Atkinson, a long-time advocate for the area’s homeless population, says mental illness and the drug dealing is creating a "crisis" situation in Salt Lake City’s Rio Grande district.

For the first time, she says she feels unsafe around the shelters and worries someone could get hurt.

“I want us to be able to do something to prevent the crisis that I think will occur,” she said. “I fear for the staff who work down there, I fear for the business people down there, and I fear for people who are really homeless and actually need the help that the shelter and others can provide.”

Atkinson serves on the Homeless Services Site Evaluation Commission. It's a group that will pick the location of the new shelters in the state.

She was not alone in expressing her fears about what's happening on Rio Grande.

“Summer's here,” one person who addressed the commission said. “The tsunami is upon us. The populations are crazy, and substance abuse: The drug distribution is outrageous!”

Homeless advocates claim the people causing the problems aren't the homeless, but rather drug dealers and others who prey upon those who are down on their luck.

“We've got a real problem with spice,” Atkinson said. “I think it's as cheap as going and buying a bottle of beer.”

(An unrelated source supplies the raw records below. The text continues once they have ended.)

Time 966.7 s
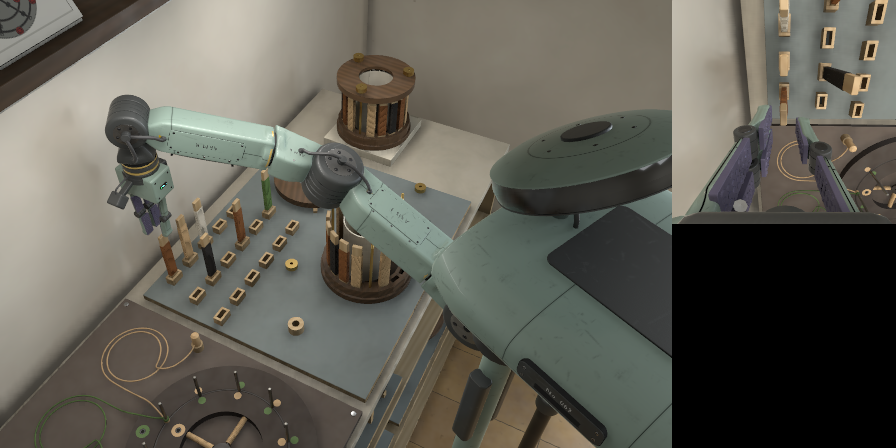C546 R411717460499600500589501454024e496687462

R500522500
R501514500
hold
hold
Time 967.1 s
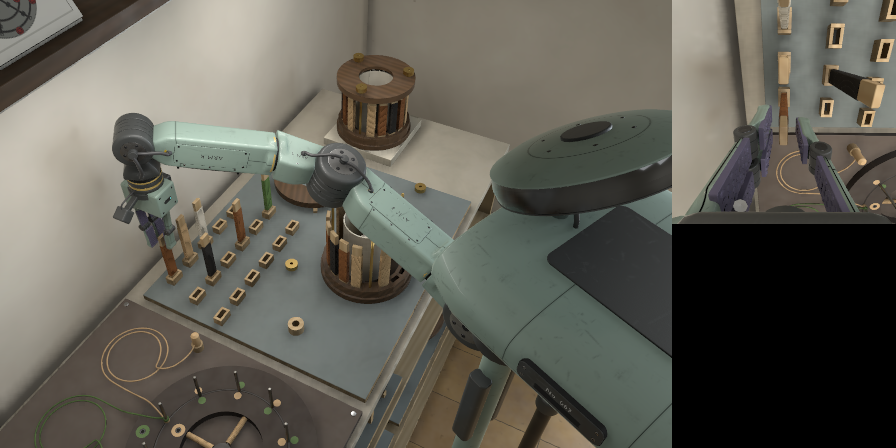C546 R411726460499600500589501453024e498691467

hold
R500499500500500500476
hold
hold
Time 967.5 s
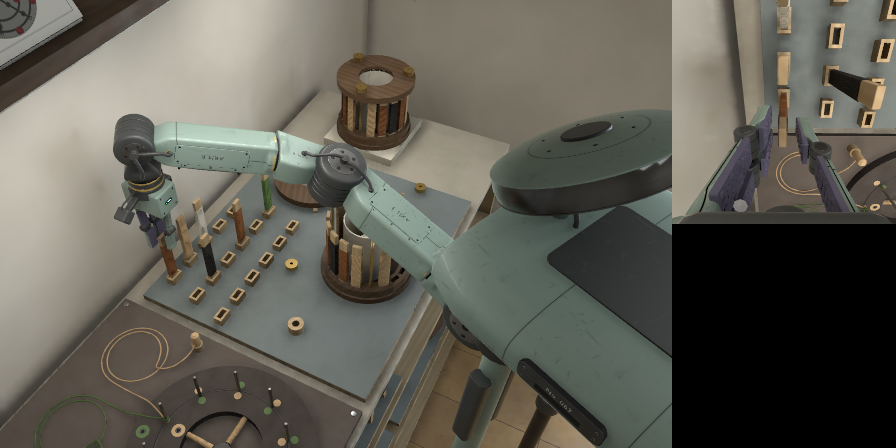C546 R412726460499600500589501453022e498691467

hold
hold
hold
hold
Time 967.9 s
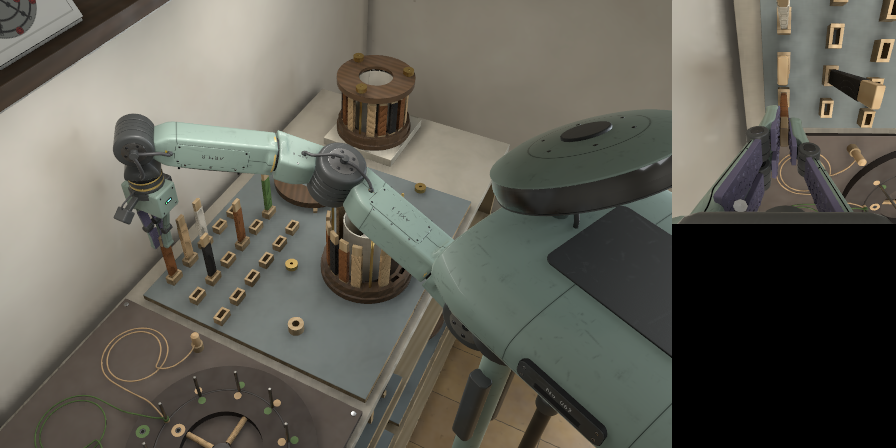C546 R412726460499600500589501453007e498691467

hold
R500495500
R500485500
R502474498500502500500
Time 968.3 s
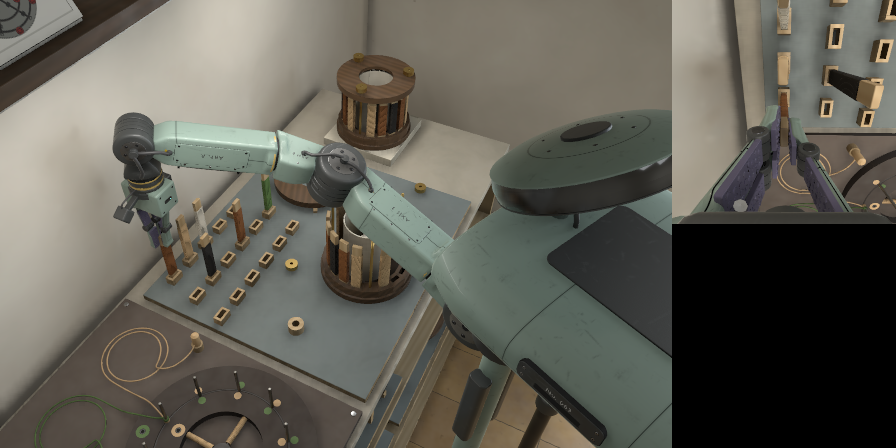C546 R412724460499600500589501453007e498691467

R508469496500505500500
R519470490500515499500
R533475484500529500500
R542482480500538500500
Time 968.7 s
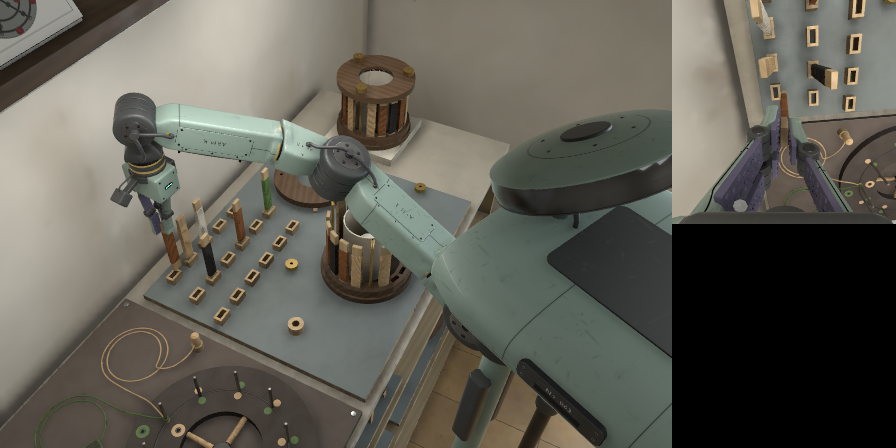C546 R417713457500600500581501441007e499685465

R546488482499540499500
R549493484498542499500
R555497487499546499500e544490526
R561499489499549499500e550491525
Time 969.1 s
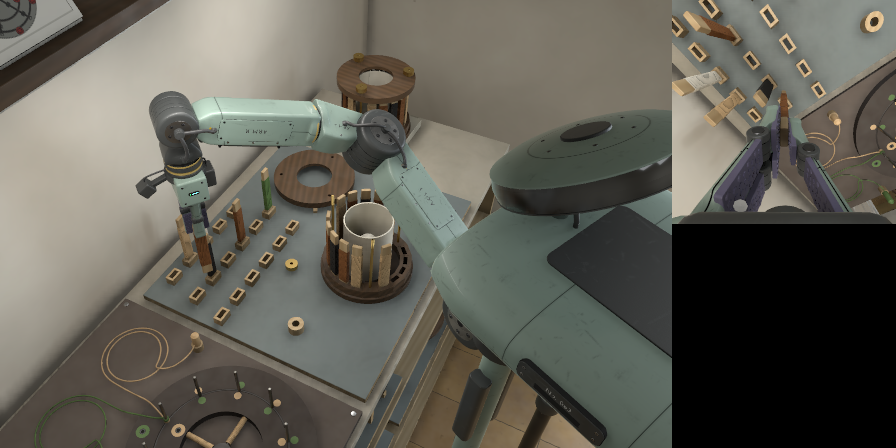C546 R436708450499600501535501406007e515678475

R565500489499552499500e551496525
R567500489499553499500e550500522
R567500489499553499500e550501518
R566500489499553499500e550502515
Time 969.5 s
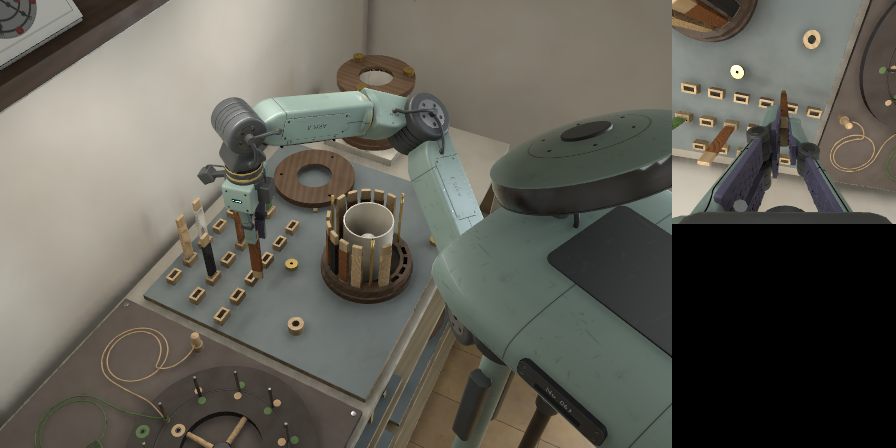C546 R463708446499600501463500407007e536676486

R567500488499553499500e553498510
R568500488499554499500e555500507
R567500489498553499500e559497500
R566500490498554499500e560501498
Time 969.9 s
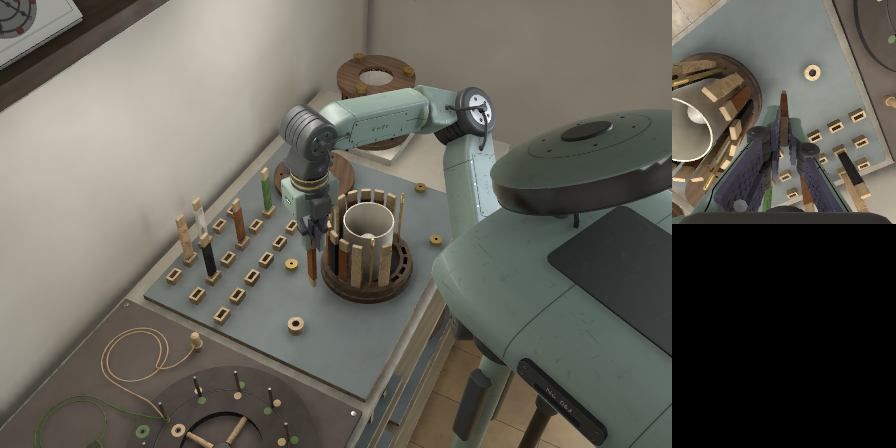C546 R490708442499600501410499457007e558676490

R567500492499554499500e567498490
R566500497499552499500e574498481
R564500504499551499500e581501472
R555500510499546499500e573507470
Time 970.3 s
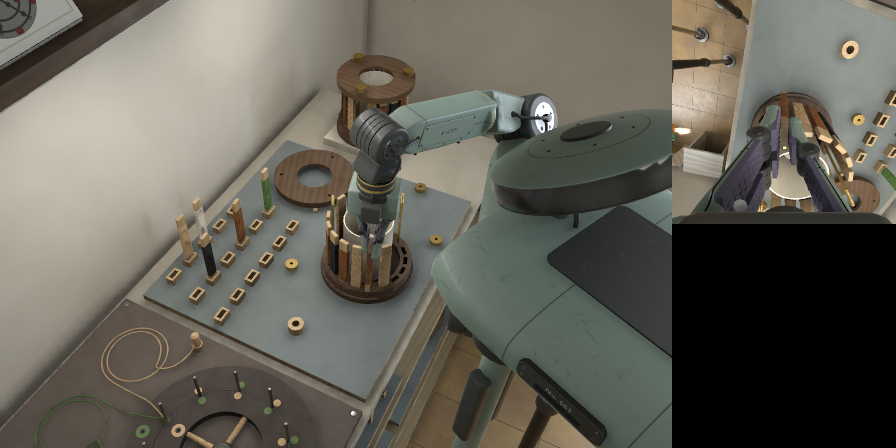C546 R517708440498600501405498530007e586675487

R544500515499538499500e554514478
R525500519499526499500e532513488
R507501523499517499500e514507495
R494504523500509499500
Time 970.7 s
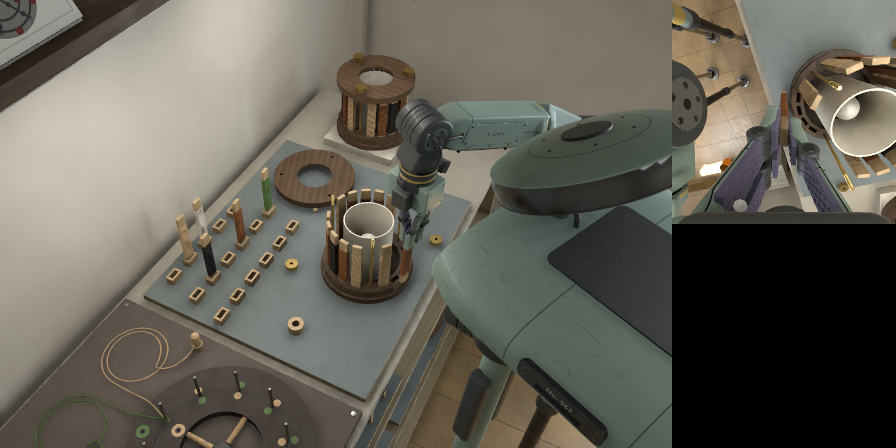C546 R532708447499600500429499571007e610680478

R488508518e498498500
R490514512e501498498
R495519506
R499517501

The commission took Atkinson's words seriously. The legislature is funding new shelters and more health care and mental health resources over the next three years.

But there's also a short-term need.

“It gives more motivation to the committee to solve it,” said David Litvack, deputy chief of staff for the Salt Lake City Mayor’s Office. “It also, I think, is affirming we're moving in the right direction.”

Salt Lake City police are beefing up patrols in the summer months.

Mary Hogle, the only formerly homeless person to serve on the commission, says you can help out. She said stop going down to Rio Grande thinking you're doing a good deed.

“Money, clothes, gift cards: It has to stop,” Hogle said. “Donate the money to the clinic, to the Road Home, to Catholic Community Services, or pass out $5 McDonald's cards, but don't do it in your car and don't do it as you drive down the street. Donate in your community, because it's just not helping our community."

The commission may begin looking at properties for a shelter as early as this fall.